Qualora un detenuto si trovasse in tali condizioni, quindi, il trattamento si dovrebbe considerare inumano o degradante ed egli sarebbe legittimato a proporre reclamo ai sensi dell’art. 35 della Legge sull’ordinamento penitenziario nonché ad ottenere il risarcimento del danno.
Ma quali sono, concretamente, gli spazi minimi che devono essere garantiti a ciascun detenuto perché l’art. 3 CEDU possa dirsi rispettato? Nel calcolo di tali spazi vanno o meno considerati i mobili presenti all’interno della cella? La Corte di Cassazione, con sentenza n. 18681 del 11 maggio 2022, ha operato una ricognizione degli approdi giurisprudenziali raggiunti sul punto, fornendo una chiara risposta ai quesiti sopra formulati.
La Suprema Corte, infatti, nel provvedimento citato ha:
- richiamato le pronunce della Corte Edu (tra le quali cfr. Music c. Croazia) per le quali, affinchè lo Stato non incorra nella violazione del divieto di trattamenti inumani o degradanti, lo spazio individuale minimo da assicurare ad ogni detenuto è di tre metri quadrati. Per calcolare lo spazio, segnatamente, i giudici di Strasburgo ritengono che "l'importante è determinare se i detenuti hanno la possibilità di muoversi normalmente nella cella" e che il calcolo della superficie disponibile nella cella deve includere lo spazio occupato dai mobili;
- richiamato la pronuncia delle Sez. Un. c. d.
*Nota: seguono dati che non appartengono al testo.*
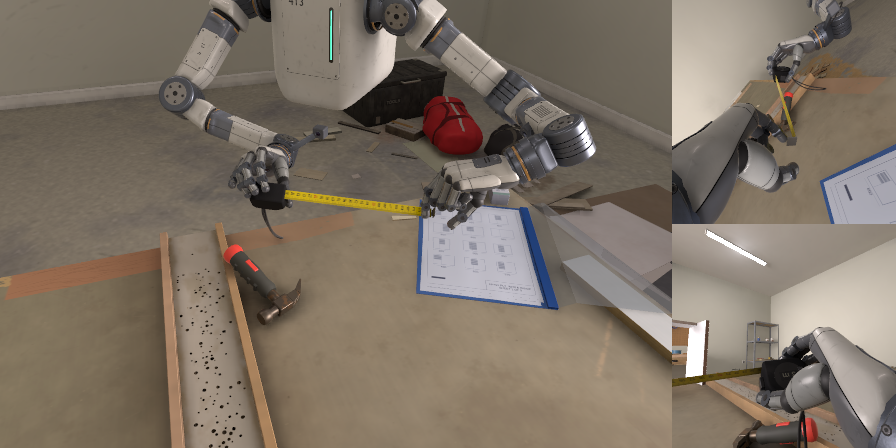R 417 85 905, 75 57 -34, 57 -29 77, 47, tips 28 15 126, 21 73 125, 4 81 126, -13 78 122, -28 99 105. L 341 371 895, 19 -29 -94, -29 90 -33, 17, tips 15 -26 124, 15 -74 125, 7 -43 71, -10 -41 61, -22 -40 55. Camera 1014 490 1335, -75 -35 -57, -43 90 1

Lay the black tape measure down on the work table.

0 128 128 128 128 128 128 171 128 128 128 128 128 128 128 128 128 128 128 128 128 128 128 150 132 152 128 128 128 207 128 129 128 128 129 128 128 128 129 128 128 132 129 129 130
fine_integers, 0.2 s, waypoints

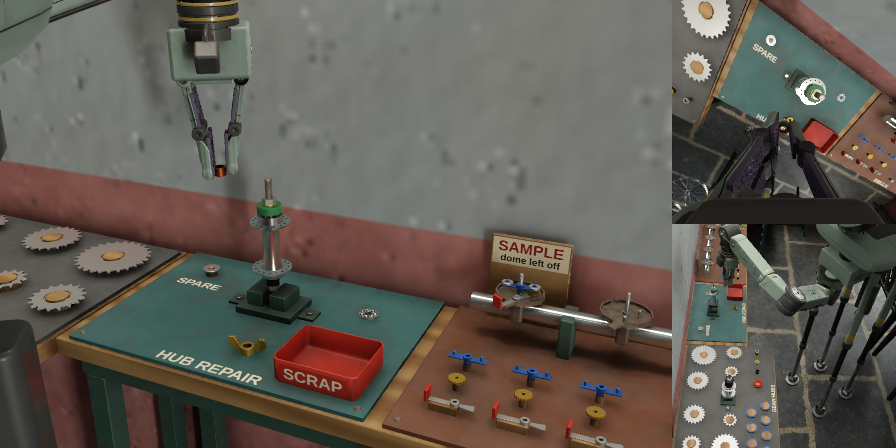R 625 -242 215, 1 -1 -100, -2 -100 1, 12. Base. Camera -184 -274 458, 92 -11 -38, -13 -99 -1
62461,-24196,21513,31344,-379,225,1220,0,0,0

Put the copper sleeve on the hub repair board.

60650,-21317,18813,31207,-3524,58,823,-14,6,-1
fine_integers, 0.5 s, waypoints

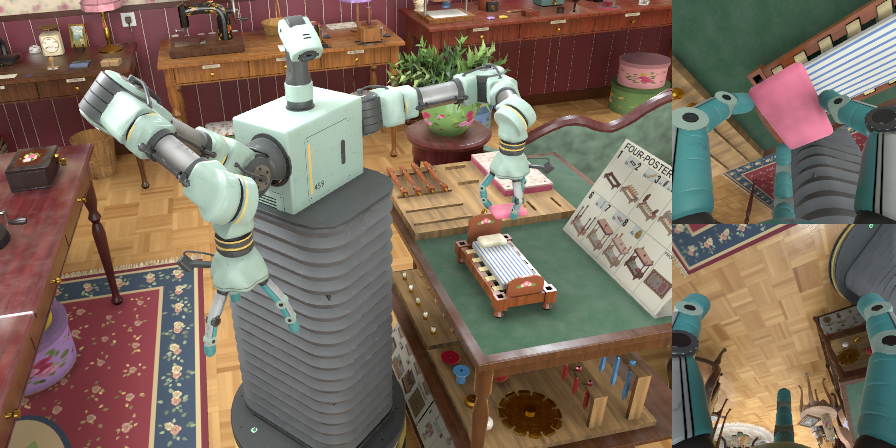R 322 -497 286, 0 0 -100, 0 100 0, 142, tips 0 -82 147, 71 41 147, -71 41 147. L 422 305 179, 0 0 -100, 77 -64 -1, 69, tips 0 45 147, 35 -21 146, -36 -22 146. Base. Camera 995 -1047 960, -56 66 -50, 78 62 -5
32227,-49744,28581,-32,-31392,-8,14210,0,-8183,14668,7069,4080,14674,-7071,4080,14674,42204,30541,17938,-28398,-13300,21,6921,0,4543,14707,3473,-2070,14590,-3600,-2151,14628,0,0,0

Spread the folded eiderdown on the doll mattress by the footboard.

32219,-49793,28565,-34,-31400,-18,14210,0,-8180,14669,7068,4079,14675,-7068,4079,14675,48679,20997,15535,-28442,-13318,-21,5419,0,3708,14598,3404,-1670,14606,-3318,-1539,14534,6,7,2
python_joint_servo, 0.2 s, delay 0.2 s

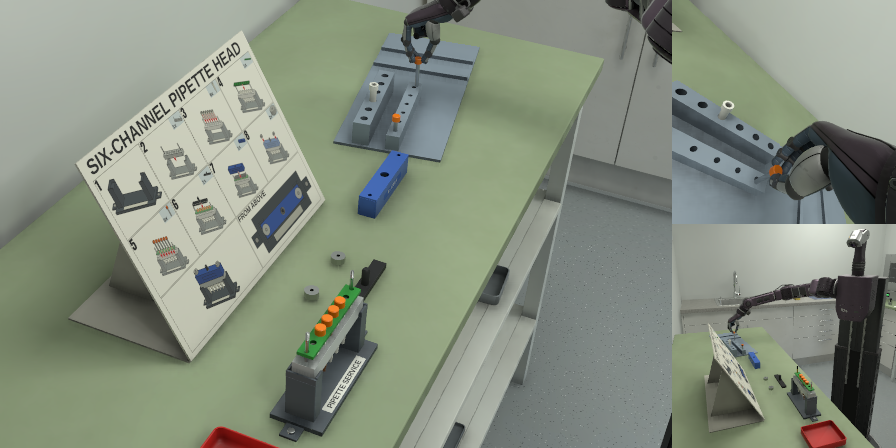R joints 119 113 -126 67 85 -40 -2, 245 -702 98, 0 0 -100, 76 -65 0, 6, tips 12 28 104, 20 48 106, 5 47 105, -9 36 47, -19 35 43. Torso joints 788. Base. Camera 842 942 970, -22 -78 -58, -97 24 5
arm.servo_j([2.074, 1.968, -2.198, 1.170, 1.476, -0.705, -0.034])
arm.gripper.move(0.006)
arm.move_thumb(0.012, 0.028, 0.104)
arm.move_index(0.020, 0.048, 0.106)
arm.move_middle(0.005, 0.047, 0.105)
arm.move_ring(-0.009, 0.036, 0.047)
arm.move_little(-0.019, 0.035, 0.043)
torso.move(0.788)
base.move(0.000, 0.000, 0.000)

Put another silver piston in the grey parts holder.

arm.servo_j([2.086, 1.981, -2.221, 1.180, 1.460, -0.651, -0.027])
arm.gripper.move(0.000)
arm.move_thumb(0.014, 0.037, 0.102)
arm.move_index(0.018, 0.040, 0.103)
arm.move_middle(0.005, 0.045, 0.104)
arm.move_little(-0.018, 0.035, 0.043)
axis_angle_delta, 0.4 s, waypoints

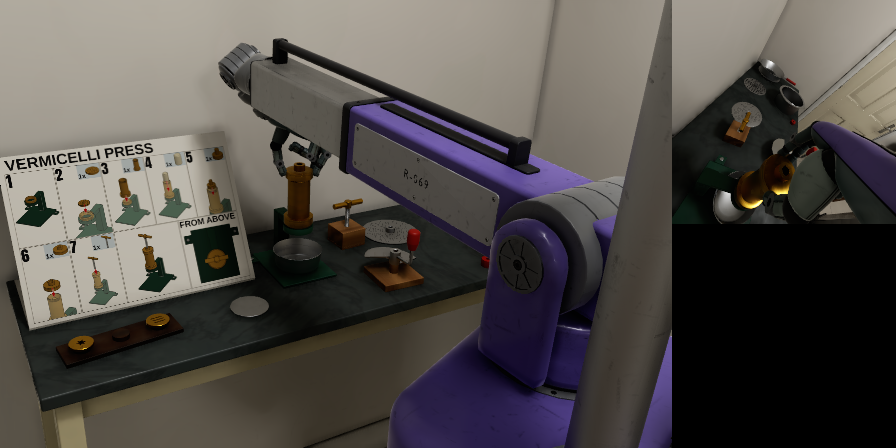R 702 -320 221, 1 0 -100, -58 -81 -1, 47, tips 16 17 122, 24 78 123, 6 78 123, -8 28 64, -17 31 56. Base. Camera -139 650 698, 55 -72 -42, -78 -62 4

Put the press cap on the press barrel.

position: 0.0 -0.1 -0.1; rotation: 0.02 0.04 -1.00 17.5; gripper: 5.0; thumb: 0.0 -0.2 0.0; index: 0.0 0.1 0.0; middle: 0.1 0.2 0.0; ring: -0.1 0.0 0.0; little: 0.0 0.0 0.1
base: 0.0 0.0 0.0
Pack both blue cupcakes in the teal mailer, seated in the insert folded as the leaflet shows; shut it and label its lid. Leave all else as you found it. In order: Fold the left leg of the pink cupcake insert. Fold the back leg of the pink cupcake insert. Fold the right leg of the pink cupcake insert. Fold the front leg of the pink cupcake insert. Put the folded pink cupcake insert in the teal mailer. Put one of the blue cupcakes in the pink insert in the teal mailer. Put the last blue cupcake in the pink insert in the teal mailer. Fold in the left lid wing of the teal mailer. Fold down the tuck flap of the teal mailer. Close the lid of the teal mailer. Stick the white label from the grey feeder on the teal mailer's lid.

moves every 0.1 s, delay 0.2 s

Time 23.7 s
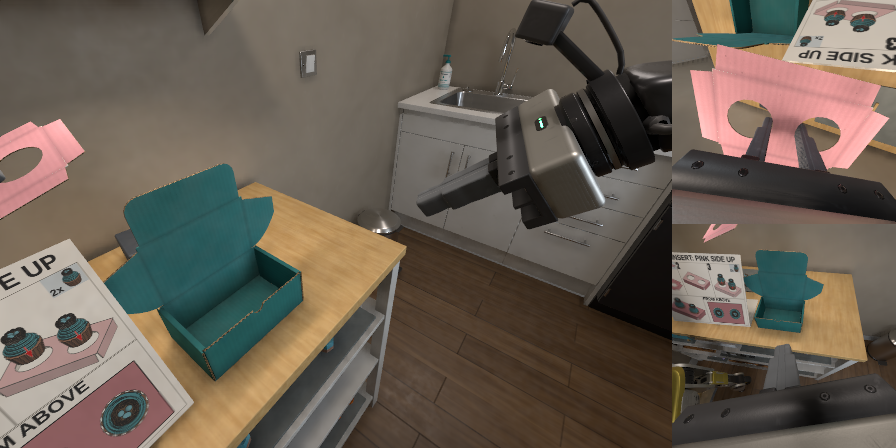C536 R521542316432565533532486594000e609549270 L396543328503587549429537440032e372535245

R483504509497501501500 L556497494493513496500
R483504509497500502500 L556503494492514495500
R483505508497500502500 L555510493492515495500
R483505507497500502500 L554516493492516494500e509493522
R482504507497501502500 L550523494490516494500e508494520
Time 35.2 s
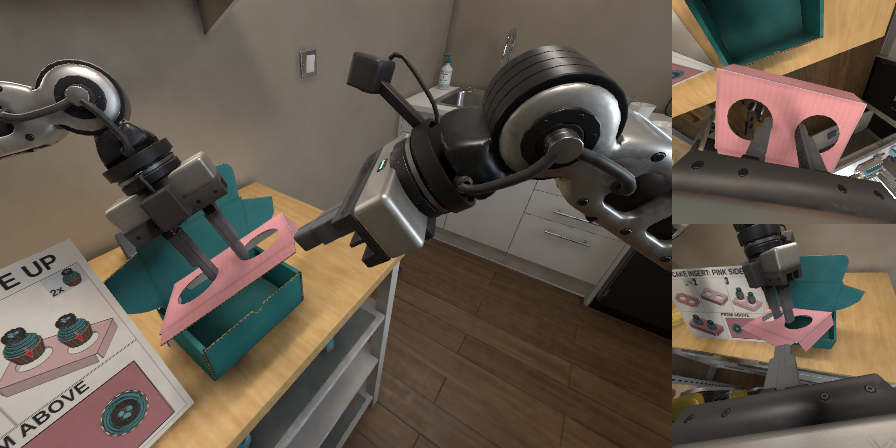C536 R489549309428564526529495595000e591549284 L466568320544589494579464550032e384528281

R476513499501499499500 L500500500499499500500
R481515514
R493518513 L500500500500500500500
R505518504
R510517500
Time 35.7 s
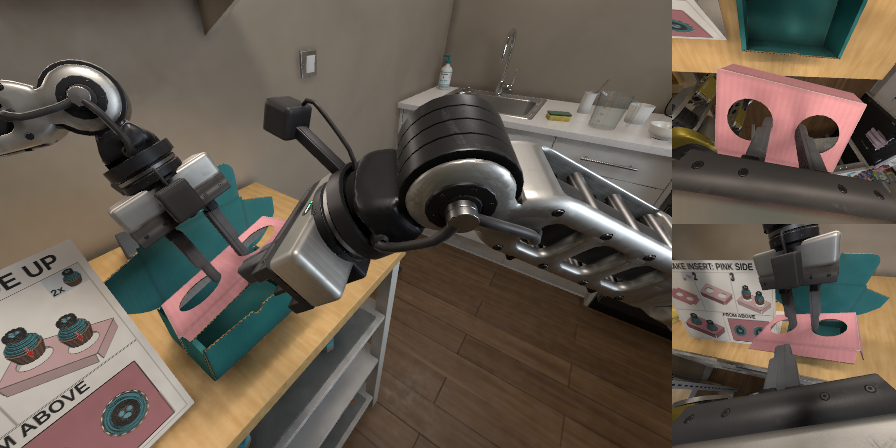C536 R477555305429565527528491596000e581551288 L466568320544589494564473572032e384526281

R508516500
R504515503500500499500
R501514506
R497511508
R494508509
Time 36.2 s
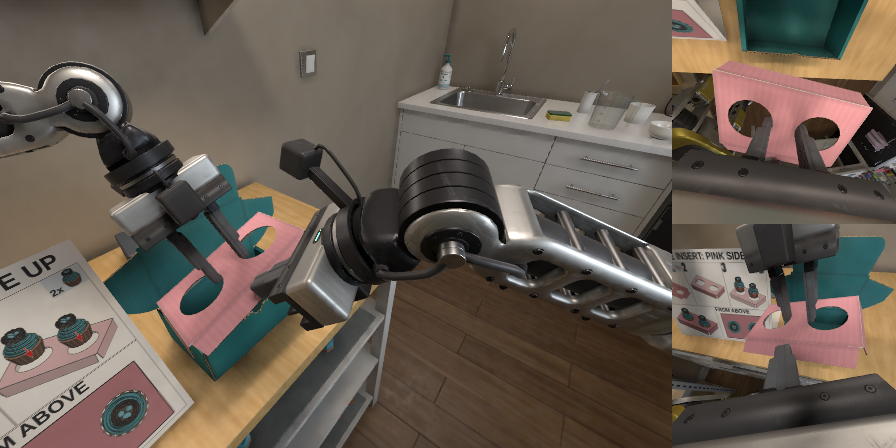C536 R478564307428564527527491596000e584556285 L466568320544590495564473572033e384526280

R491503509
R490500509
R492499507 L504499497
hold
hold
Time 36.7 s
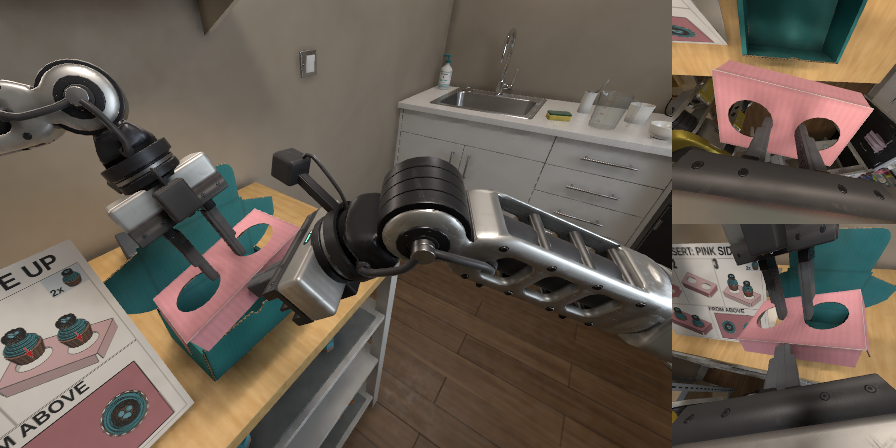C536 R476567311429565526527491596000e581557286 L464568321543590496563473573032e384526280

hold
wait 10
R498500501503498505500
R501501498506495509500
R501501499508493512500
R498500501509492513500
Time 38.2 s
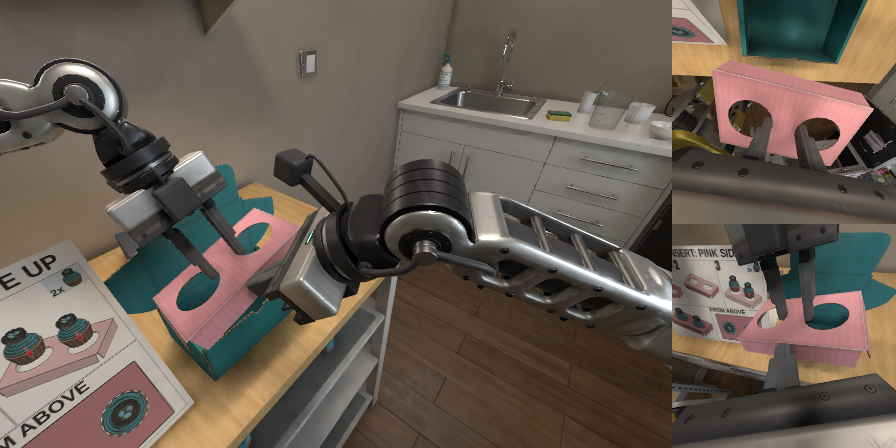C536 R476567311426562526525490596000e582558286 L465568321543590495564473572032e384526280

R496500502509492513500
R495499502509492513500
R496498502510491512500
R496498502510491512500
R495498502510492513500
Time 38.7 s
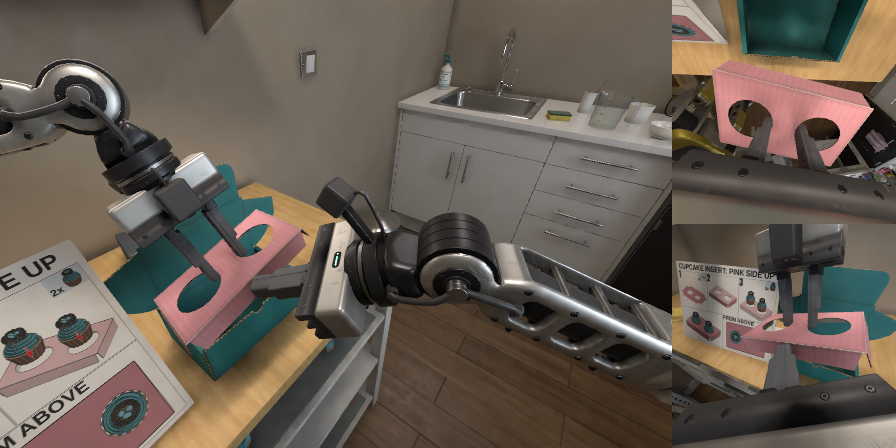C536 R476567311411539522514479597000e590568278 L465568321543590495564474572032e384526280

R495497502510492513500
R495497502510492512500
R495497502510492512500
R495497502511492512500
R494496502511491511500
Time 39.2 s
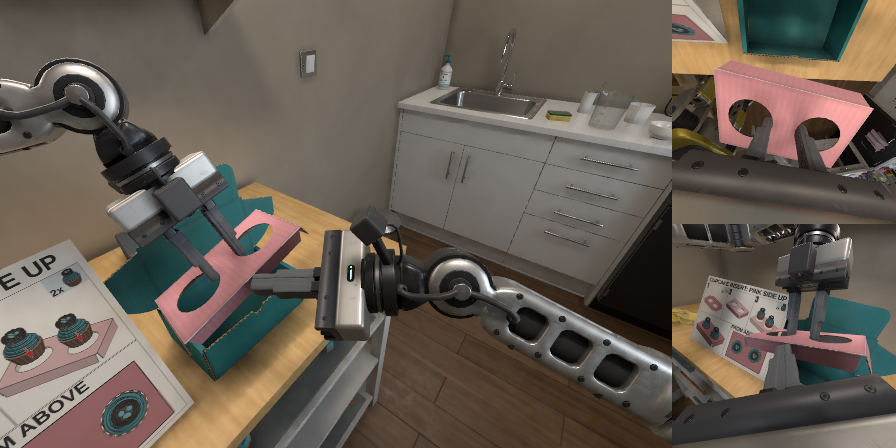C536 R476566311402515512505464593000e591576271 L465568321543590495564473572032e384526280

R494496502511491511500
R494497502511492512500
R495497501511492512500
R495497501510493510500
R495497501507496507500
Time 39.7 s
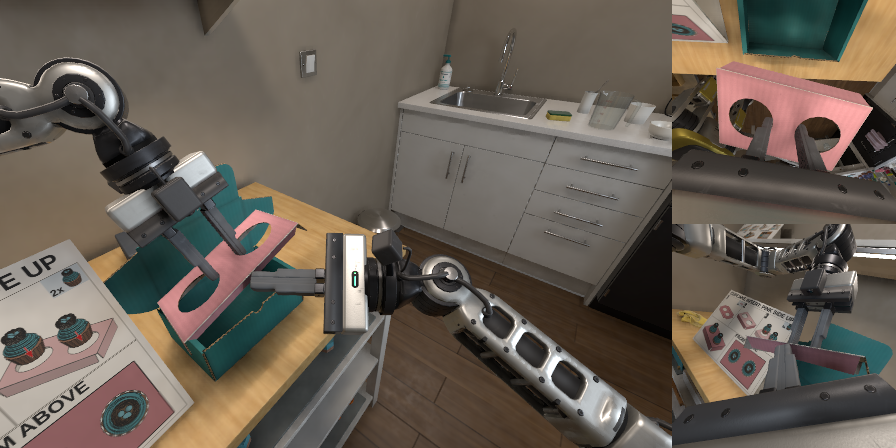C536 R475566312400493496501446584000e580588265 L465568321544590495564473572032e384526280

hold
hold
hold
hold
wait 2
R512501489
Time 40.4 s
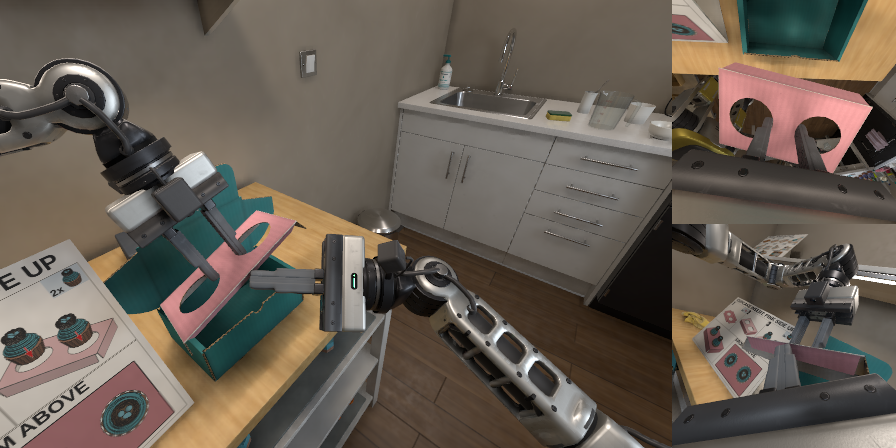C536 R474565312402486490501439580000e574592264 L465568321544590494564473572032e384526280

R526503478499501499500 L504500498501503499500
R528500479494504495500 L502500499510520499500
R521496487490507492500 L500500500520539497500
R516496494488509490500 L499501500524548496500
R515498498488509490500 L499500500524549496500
Commisso n. 6551/2021, le quali hanno ulteriormente precisato che, nella valutazione dello spazio individuale minimo, si deve avere riguardo alla superficie che assicura il normale movimento nella cella e, pertanto, vanno detratti gli arredi tendenzialmente fissi al suolo, tra cui rientrano i letti a castello. Per le Sezioni Unite, invero, “la superficie destinata al movimento nella cella è limitata dalle pareti nonchè dagli arredi che non si possono in alcun modo spostare e che, quindi, fungono da parete o costituiscono uno spazio inaccessibile”;
- rilevato che la lettura delle Sezioni Unite Commisso è suffragata dall'etimologia del sostantivo della lingua italiana "mobile", cui corrisponde quello della lingua francese "meuble", utilizzata dalla Corte EDU e che indica un oggetto che può essere spostato;
- concluso che – al pari del letto a castello, in relazione al quale si erano pronunciate le Sezioni Unte – anche il letto singolo, nel caso in cui sia ancorato al suolo, non è da considerarsi un mobile in quanto i detenuti all'interno della cella non possono utilizzare lo spazio dallo stesso occupato per camminare e per spostarsi.
Il caso di specie, in particolare, vedeva come protagonista un soggetto che aveva chiesto il risarcimento del danno per essere stato collocato, finchè era detenuto in carcere, in una cella con uno spazio vivibile inferiore ai 3 metri quadri, con limitate possibilità di uscire dalla stessa.
Il Giudice di sorveglianza, quindi, aveva riconosciuto a questo soggetto il risarcimento.
Il Ministero della Giustizia – Dipartimento dell’Amministrazione Penitenziaria aveva quindi proposto reclamo avverso tale decisione, ma il Tribunale di Sorveglianza lo aveva rigettato.
Il Ministero, pertanto, aveva proposto ricorso in Cassazione, dolendosi dell’erronea applicazione dell’art. 35 ord. pen. come interpretato dalla Corte Edu, con riferimento ai criteri di calcolo della superficie detentiva media goduta dal detenuto.
Annullando con rinvio l’ordinanza impugnata, la Cassazione ha dunque operato le importanti precisazioni esaminate sul tema.